By Abhilash Pavuluri
If you’ve been following these weekly photography articles, you’ll have an idea of what to expect when it comes to camera hardware in general. Hopefully, they’ll have served as a jumpstart to your photography. But what about a camera? What factors do you need to consider when making a purchase? Considering how complex (or how simple) some cameras are these days, the choice is not that easy. However, this guide lists down a few simple factors to consider when buying your first camera.
1. Use case:
What will you be needing this new camera for? While it’s simply easy to get a professional DSLR in the hopes that it’ll take high quality photos, that is rarely the case. Most people buy DSLR cameras and end up shelving them because they’re too bulky, too complicated and often come with unimpressive lenses.
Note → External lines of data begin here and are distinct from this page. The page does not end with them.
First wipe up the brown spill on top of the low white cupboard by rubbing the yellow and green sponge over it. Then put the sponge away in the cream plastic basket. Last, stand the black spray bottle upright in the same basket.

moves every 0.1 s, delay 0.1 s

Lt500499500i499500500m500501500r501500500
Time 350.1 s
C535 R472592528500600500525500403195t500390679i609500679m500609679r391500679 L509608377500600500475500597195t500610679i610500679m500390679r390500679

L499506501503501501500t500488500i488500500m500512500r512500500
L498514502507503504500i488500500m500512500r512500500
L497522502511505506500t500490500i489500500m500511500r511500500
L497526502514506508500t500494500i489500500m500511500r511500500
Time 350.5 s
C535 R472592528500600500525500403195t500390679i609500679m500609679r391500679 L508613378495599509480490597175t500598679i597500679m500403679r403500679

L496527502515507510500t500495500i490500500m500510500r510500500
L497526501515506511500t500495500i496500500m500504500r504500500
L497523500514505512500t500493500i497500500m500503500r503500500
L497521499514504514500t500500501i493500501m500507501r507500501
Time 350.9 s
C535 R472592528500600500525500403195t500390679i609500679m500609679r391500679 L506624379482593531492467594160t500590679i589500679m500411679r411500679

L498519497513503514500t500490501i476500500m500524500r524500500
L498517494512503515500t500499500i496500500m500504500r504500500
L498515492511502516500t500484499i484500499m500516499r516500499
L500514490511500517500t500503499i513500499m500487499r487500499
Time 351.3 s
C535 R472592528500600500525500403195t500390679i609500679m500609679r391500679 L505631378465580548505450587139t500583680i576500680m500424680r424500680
Figuring out what you need a camera for is a huge help. If it’s for the occasional family vacation or even casual snapshots, you already have a camera in your smartphone that is very much capable of taking those photos. If you want to take it a notch higher, point-and-shoots are a great value-for-money investment. You have a tool dedicated to imaging while still being simple and not that expensive.
DSLRs should never be considered for a first camera unless you are aspiring to become a photographer(and even then, you would do well to practice on a point and shoot first). For reasons mentioned above, we strongly recommend that you avoid DSLRs as a first camera.
A pixel(the short form of Picture Element) is a single unit that captures information and sends it to your camera. In theory, the higher the number of megapixels, the more information gets sent and the more detailed your photos will be. That was and has always been the general consensus. However let’s get this out of the way immediately: Megapixel count is not that important unless you work with print.
That’s right. In fact, megapixels should be at the lower end of things to consider when buying a digital camera, since most consumer and prosumer camera come with adequate megapixels anyway.
Why isn’t this important? Because as much as it matters, what also matters is the size of each pixel and the way they’re spread across the sensor. While conventional smartphone cameras, for example, have anywhere from 10-20 MP, some manufacturers like HTC took a step back and developed sensors with a mere 4 MP count. The difference is that HTC developed what they called “Ultrapixels”, or really big pixels. So 4 really big pixels have the same light gathering power as 10 small ones.
Considering what you learnt about sensor sizes in the last article, choose a camera wisely based on this parameter. A 10 MP smartphone camera is not the same as a 10 MP DSLR camera.
3. Form factor:
It’s all well and good the day you buy a hefty DSLR. But you’ll slowly start taking it out less and less the moment you realise how much effort needs to be put in just to carry one around. DSLR cameras may be the best for true photography, but that doesn’t mean they’re the most practical. For those of you who need DSLR-like features in a smaller form factor, Mirrorless cameras are slowly taking over the market in terms of portability and features. Gone are the days when you had limited pickings in mirrorless cameras;they now come with multiple adapter features and a not-very-expensive price.
If you’re on a budget but need DSLR-like features, bridge-cameras (or advanced point and shoot cameras) are also a very attractive proposition. Beware,however: most of them use ⅔ inch or 1-inch sensors. With that being said, bridge cameras are good for learning photography at an economic price.
4. Functionality and performance:
Now that we’ve stressed that megapixels are not all that matter in a camera, what really does? Performance, yes, but how can we measure that?
For some people who do a lot of action or sports photography, performance could be measured in terms of the number of frames per second (fps) a camera can shoot. For those who shoot in a lot of low-light situations, noise handling performance is key.
It really comes down to your preferences. Some cameras (like the Canon EOS 7D Mark II) have features that are much better suited to sports or wildlife photography, while some cameras (like the Panasonic GH4) have been praised for their 4K video shooting. Of course, newer models are slowly bridging the gap between these niche cameras by including almost every feature possible (like the Sony A9). But that comes at a cost.
What about functionality? Pick up any demo camera and fiddle with it. How easy is it to use? Can you change settings on the fly without going through the menu too much? While most point-and-shoot cameras are simplified to the point where there’s not much you can do with them, DSLR cameras let you control nearly every aspect for the camera and there’s a button or dial for everything. Of course, using DSLRs is also becoming easier thanks to touch-screens and user guides.
Finally, price. Are you really paying for a worthy investment? Combine all the previous factors we spoke about and do the math yourself. The tech behind photography gets better and better every day, and there’s really no need to rush out and buy the first expensive camera you see. Take your time and go through the internet a few times,reviewing each camera online and then in real life before making a purchase.